Sunday, May 18, 2008

Sunday Letters Vol. 2

Dear Ben & Jerry,

I'm writing in regards to your Cinnamon Buns flavored ice cream. It came highly recommended to me by multiple friends, so when I was finally able to locate this elusive flavor at the local grocery store with the description of Caramel Ice Cream with Cinnamon Bun Dough and a Cinnamon Streusel Swirl, I was beyond elated. For the first time in my life I didn't think twice about spending nearly $5 on a tiny pint of ice cream.

Later that night I pulled the day's only splurge from the freezer and sat down to watch an episode of Lost while enjoying my Cinnamon Buns. I figured I could do what I usually do with your ice cream--eat 2 of the ½ cup servings, and just before the ice cream starts to melt around the edges of the container, put it back in the freezer for another day. But what happened on this particular night was devastating--your Cinnamon Buns flavored ice cream was so delicious, so flavorful, and tasted so much like real iced cinnamon buns that I ate the entire pint in 15 minutes. I ate all 4 servings and all 1,160 calories in 15 minutes and I still frantically scraped at the sides of the cardboard container for just a little more.

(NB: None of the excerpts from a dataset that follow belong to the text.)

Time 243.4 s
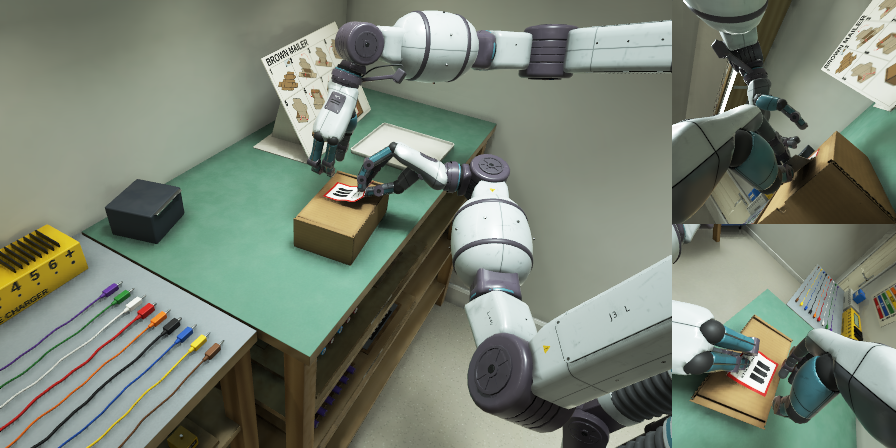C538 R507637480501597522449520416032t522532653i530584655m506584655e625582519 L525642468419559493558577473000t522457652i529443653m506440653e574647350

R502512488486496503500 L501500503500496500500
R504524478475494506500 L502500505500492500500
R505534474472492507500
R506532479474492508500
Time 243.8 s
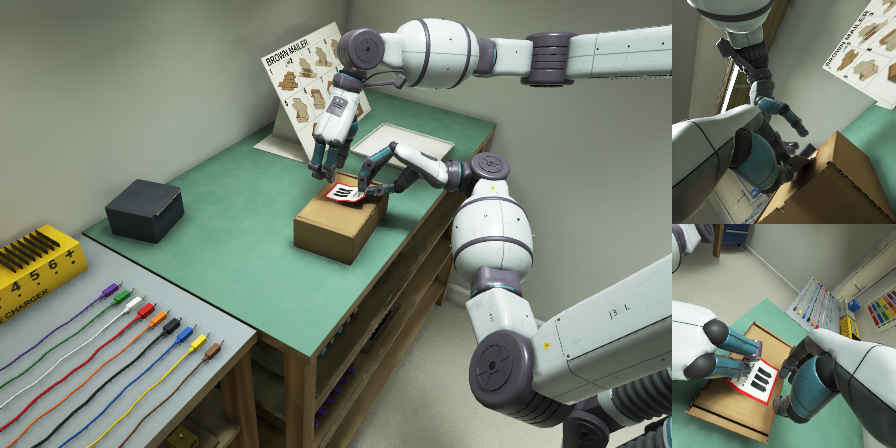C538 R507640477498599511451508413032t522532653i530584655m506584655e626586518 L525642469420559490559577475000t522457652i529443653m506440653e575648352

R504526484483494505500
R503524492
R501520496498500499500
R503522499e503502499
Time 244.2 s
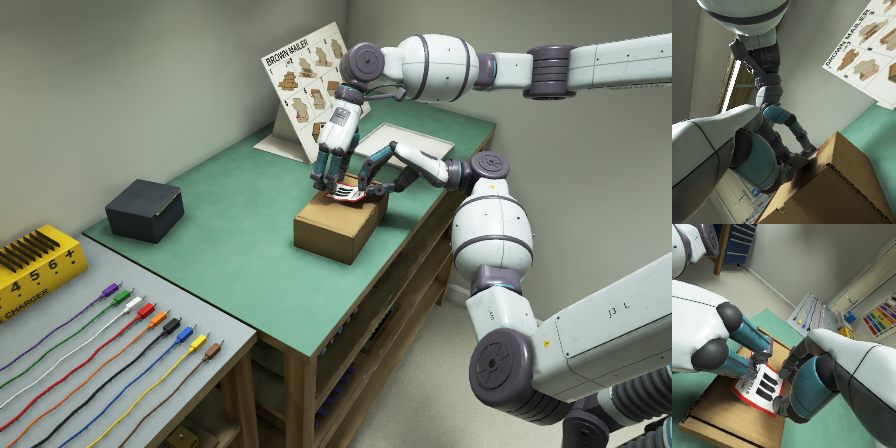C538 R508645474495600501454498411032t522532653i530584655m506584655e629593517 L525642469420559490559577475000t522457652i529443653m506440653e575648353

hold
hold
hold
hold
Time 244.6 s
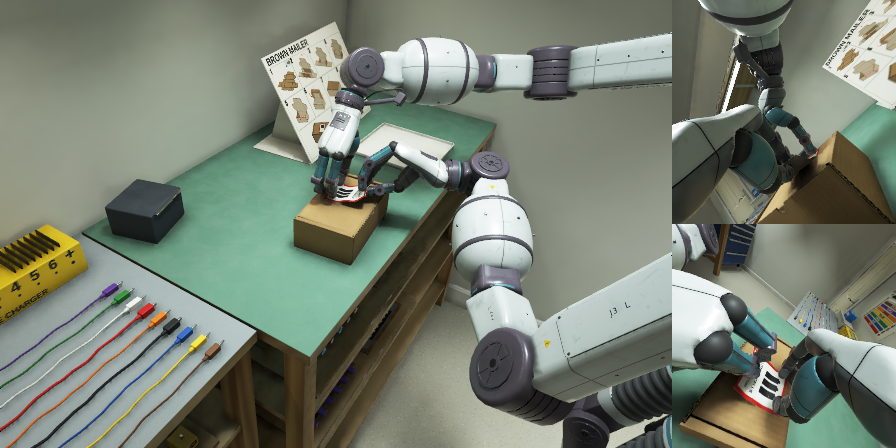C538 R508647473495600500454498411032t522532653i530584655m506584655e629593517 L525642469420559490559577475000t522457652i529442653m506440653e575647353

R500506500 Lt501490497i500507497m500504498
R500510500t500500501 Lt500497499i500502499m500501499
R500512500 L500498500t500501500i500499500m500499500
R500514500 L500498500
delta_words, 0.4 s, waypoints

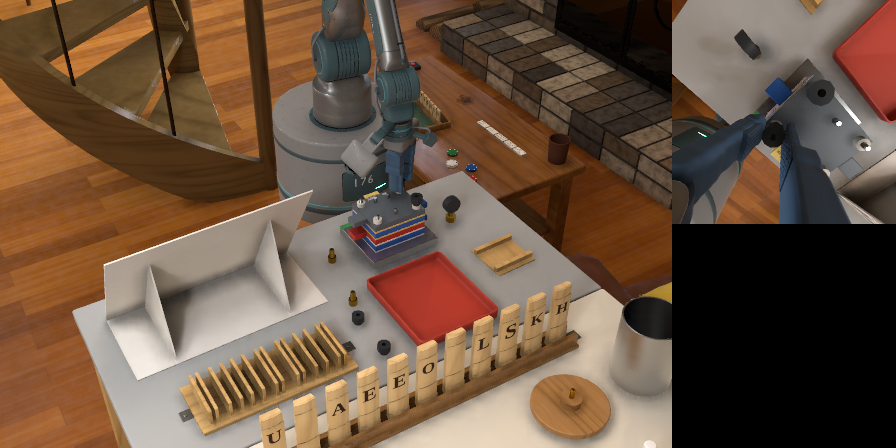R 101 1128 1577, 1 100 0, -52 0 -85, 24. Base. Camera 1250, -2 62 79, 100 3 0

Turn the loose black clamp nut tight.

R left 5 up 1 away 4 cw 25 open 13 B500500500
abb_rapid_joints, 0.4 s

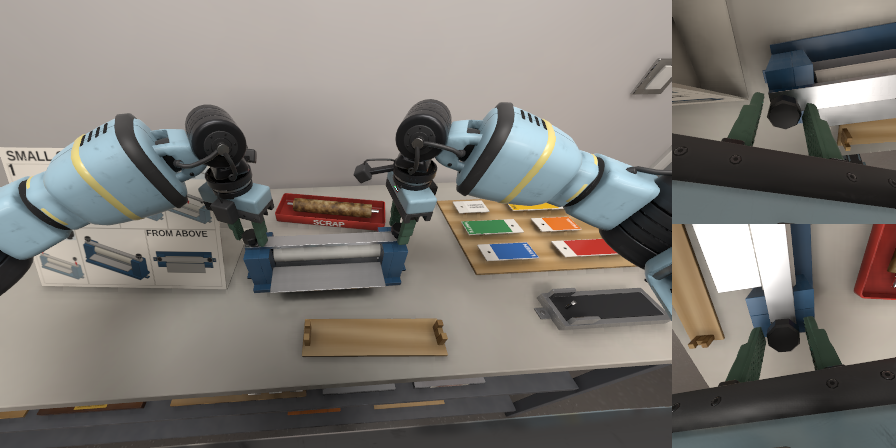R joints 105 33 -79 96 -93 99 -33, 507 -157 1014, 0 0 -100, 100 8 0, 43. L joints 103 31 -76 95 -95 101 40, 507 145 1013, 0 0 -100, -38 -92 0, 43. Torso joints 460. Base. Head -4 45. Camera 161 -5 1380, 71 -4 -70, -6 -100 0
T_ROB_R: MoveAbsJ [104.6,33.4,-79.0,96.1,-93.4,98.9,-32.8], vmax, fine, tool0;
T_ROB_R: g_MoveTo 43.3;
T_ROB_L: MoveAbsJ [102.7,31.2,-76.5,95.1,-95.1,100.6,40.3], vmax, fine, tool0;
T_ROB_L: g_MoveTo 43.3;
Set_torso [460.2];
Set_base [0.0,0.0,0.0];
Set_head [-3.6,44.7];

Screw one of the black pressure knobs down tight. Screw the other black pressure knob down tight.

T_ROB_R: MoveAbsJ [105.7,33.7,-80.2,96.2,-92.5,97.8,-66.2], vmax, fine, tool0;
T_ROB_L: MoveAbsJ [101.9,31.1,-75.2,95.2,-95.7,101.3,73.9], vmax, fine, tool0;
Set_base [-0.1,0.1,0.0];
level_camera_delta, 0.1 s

I can see how you would think this is wonderful news, after all, how can it be bad for business when someone was able to enjoy your ice cream so much? Well, I have to tell you that 5 minutes after finishing the pint of ice cream, after the sugar induced euphoria went away, I was riddled with guilt and it felt much like I would imagine a usually responsible woman does after her first drunken one night stand. In hindsight, eating your ice cream was like waking up with an explosive headache and turning over to find a naked stranger in bed next to me. At that moment all you can think is, What the fuck have I done?

So, in conclusion, it's obvious that I think your product is absolutely and amazingly delicious, but I can't help but think of it as Eve's apple in the Garden of Eden--uncontrollably tempting, but extremely dangerous. You are playing with fire in a world of Weight Watcher's, 100 calorie snack packs, and 0 trans fat. If you are not careful all of those innocent people who have joined the 50 Million Pound Challenge will gain back the 2 million pounds they have lost already just by eating your ice cream. Do you really want that on your conscience? I know I wouldn't.